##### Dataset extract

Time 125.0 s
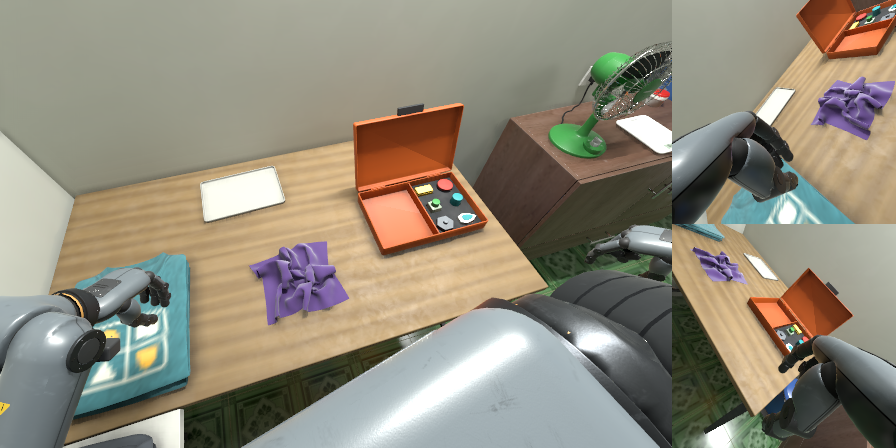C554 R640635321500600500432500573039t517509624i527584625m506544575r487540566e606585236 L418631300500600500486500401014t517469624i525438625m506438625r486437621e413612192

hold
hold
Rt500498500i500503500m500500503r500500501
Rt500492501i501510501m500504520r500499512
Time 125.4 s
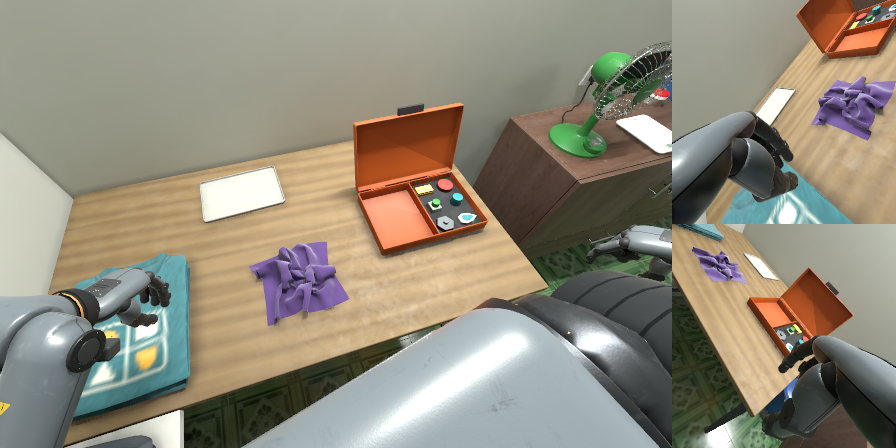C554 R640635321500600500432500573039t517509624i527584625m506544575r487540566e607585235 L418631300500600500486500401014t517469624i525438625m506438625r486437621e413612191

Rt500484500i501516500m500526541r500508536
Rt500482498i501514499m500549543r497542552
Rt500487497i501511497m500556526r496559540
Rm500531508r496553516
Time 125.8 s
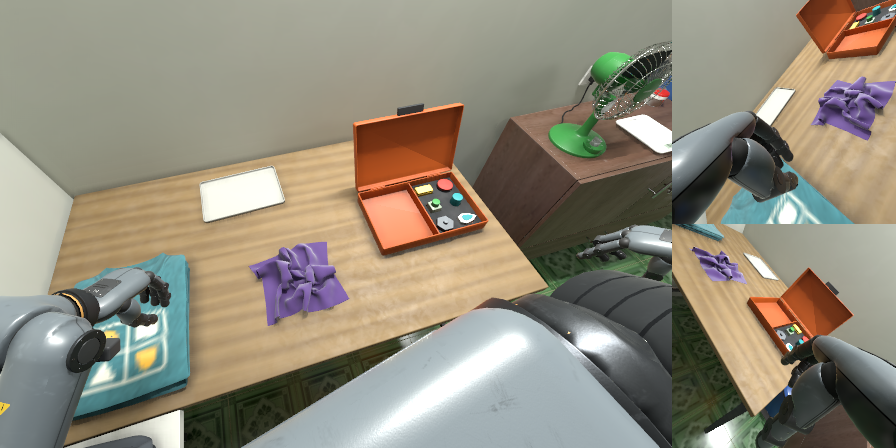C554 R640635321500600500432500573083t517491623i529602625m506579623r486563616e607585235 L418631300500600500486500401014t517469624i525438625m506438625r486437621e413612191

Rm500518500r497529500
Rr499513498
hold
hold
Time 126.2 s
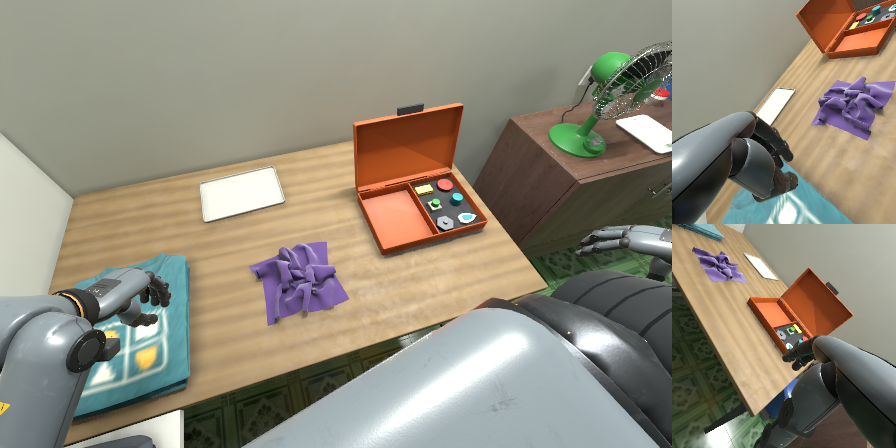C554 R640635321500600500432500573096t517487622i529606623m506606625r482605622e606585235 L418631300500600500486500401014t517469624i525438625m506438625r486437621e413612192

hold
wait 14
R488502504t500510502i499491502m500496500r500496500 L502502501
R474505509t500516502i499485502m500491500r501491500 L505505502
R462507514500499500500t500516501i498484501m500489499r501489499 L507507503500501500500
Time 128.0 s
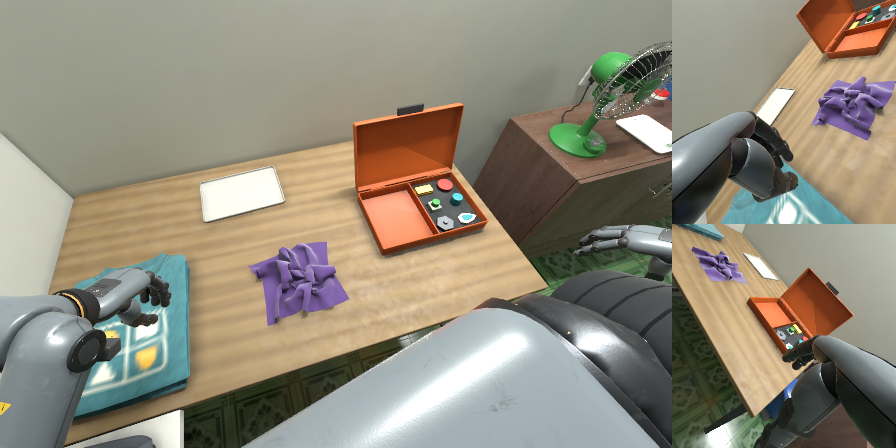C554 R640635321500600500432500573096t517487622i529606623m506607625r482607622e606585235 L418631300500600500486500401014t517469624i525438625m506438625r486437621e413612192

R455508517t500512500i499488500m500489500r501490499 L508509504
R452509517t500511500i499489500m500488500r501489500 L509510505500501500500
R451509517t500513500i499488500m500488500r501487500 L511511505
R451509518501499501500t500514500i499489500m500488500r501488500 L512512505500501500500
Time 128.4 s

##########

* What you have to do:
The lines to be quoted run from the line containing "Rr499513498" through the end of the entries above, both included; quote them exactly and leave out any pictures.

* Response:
Rr499513498
hold
hold
Time 126.2 s
C554 R640635321500600500432500573096t517487622i529606623m506606625r482605622e606585235 L418631300500600500486500401014t517469624i525438625m506438625r486437621e413612192

hold
wait 14
R488502504t500510502i499491502m500496500r500496500 L502502501
R474505509t500516502i499485502m500491500r501491500 L505505502
R462507514500499500500t500516501i498484501m500489499r501489499 L507507503500501500500
Time 128.0 s
C554 R640635321500600500432500573096t517487622i529606623m506607625r482607622e606585235 L418631300500600500486500401014t517469624i525438625m506438625r486437621e413612192

R455508517t500512500i499488500m500489500r501490499 L508509504
R452509517t500511500i499489500m500488500r501489500 L509510505500501500500
R451509517t500513500i499488500m500488500r501487500 L511511505
R451509518501499501500t500514500i499489500m500488500r501488500 L512512505500501500500
Time 128.4 s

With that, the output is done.